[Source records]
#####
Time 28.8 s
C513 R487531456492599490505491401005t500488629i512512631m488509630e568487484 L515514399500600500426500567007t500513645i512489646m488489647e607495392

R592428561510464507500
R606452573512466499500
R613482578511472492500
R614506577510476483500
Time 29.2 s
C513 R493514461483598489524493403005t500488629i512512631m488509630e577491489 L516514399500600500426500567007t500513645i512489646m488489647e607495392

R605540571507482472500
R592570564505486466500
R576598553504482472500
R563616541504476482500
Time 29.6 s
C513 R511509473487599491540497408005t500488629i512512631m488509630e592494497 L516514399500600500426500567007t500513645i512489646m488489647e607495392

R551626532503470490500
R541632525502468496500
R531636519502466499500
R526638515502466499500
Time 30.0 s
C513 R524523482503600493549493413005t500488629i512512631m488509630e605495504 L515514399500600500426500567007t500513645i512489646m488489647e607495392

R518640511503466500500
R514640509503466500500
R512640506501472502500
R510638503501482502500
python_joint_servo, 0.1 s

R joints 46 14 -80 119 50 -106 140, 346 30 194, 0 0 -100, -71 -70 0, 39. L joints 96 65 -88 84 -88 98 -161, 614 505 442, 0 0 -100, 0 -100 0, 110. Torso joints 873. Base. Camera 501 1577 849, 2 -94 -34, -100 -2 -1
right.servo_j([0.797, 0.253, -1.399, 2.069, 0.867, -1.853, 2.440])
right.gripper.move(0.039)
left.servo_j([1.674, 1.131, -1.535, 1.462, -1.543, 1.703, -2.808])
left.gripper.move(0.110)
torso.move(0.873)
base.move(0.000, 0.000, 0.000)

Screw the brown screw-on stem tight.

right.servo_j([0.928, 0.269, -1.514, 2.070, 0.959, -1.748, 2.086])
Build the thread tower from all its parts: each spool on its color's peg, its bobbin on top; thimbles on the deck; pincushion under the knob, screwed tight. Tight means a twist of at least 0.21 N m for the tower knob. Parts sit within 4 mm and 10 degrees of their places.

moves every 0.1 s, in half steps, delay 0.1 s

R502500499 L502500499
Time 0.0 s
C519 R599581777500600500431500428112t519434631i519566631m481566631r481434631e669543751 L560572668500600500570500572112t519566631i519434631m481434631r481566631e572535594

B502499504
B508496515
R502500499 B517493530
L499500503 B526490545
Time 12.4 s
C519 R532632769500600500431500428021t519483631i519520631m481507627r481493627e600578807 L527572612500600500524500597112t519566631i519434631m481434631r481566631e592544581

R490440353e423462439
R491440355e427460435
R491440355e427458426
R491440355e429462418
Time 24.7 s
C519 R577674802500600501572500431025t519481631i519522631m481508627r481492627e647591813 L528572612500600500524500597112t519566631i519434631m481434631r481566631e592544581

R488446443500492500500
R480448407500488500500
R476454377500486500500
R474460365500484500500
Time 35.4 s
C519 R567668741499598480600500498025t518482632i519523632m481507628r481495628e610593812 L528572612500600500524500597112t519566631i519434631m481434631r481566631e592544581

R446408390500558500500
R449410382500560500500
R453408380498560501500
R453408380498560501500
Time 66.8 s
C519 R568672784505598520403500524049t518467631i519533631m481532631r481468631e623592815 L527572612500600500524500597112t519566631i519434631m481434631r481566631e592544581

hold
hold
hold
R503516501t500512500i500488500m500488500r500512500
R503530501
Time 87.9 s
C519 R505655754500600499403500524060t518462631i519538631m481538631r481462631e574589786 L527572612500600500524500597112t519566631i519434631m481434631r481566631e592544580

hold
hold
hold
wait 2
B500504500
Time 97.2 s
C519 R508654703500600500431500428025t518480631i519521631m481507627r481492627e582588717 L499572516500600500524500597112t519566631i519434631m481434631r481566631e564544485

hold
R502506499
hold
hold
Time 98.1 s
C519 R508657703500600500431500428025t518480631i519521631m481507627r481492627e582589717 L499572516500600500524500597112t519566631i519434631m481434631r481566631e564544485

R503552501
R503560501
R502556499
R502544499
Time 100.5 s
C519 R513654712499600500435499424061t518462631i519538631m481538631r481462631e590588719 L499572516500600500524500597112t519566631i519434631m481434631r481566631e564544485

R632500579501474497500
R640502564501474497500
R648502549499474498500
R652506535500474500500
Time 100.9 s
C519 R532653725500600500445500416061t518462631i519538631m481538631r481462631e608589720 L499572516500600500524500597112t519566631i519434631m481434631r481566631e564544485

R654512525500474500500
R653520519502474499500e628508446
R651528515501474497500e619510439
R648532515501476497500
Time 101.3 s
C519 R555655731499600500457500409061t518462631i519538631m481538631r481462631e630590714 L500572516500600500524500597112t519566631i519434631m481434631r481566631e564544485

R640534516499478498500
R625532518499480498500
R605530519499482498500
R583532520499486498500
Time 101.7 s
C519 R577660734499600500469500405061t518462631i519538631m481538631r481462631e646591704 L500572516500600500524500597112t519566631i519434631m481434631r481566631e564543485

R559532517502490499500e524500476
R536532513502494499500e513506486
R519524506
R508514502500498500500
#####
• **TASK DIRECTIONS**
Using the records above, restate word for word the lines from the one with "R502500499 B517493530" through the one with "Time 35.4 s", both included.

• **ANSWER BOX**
R502500499 B517493530
L499500503 B526490545
Time 12.4 s
C519 R532632769500600500431500428021t519483631i519520631m481507627r481493627e600578807 L527572612500600500524500597112t519566631i519434631m481434631r481566631e592544581

R490440353e423462439
R491440355e427460435
R491440355e427458426
R491440355e429462418
Time 24.7 s
C519 R577674802500600501572500431025t519481631i519522631m481508627r481492627e647591813 L528572612500600500524500597112t519566631i519434631m481434631r481566631e592544581

R488446443500492500500
R480448407500488500500
R476454377500486500500
R474460365500484500500
Time 35.4 s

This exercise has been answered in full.